Why are farmers threatening to resume protests?

To protest against the numerous inspection visits carried out by the State, in particular, farmers could quickly resume mobilizations across the country.

Why are farmers threatening to resume protests?

To protest against the numerous inspection visits carried out by the State, in particular, farmers could quickly resume mobilizations across the country.

Farmers' protest movements could resume. Less than a week after the closing of the 60th edition of the Paris Agricultural Show, the anger of the agricultural world has not abated. “The State did not understand the call and the distress” regrets Jérôme Bayle, initiator and figure of the protest of the peasant world, this Friday March 8, 2024 at the microphone of BFMTV.

The operator based in Montesquieu-Volvestre (Haute-Garonne) particularly calls into question State controls on agricultural operations deemed “abusive”. The 42-year-old man believes that "French farmers (...) are surely more closely monitored than S files" and is considering implementing "other actions". Having become a media figure since his first steps on the Carbonne dam (Haute-Garonne) from the start of the protest, he did not hesitate to put pressure on the executive this Friday: "I think that the start of spring will be very complicated for the French government to manage.” “Perhaps French farmers will decide to no longer feed the French,” he continues.

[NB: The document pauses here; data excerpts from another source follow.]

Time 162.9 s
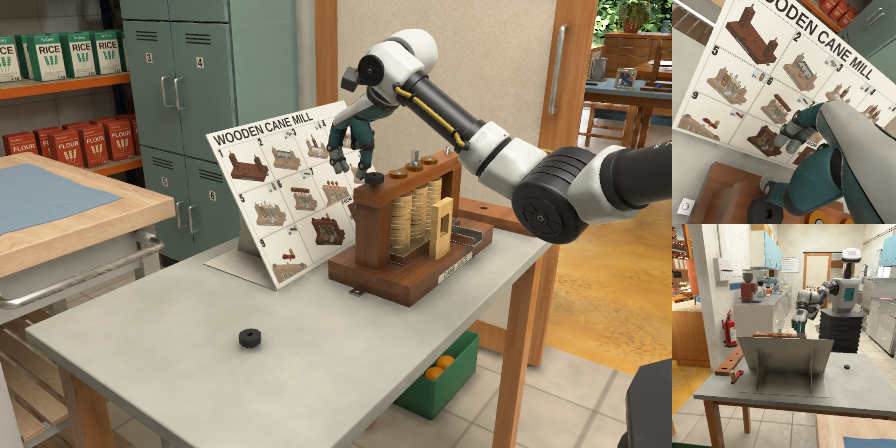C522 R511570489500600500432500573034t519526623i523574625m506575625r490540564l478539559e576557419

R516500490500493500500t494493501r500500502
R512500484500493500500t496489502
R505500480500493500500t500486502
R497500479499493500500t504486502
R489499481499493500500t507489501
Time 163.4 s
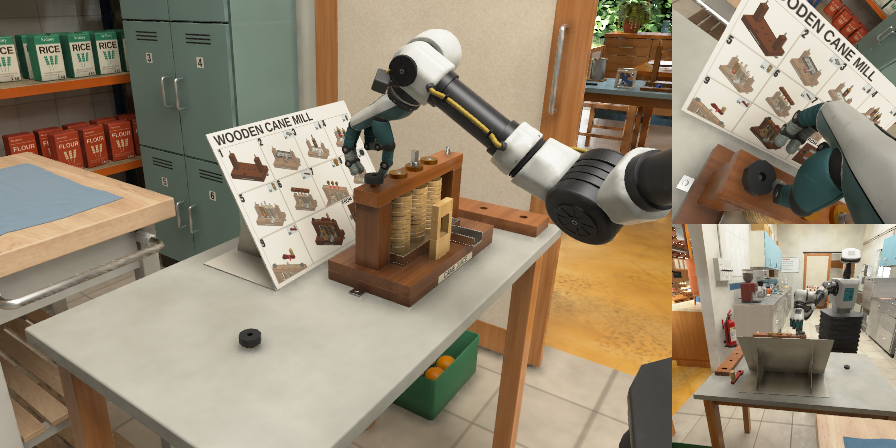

While Prime Minister Gabriel Attal had announced the establishment of a single administrative control per year for each farm to simplify procedures, this is not enough for the country's farmers. Proof of the discontent, several farmers have drawn red lines around their farms as a sign of protest against the numerous controls carried out by the State. An action supported by Rural Coordination, the third union in the country, and particularly followed in Haute-Garonne and Haute-vienne.

“It is a symbol that we wanted to use again. It is addressed to the controllers and representatives of the structures” indicates Karine Duc, co-president of Rural Coordination 47 (Lot-et-Garonne) in the columns of La Dépêche du Noon. This device refers to the “red lines” set by Interior Minister Gérald Darmanin last January, calling for not to block the capital’s airports as well as the Rungis market.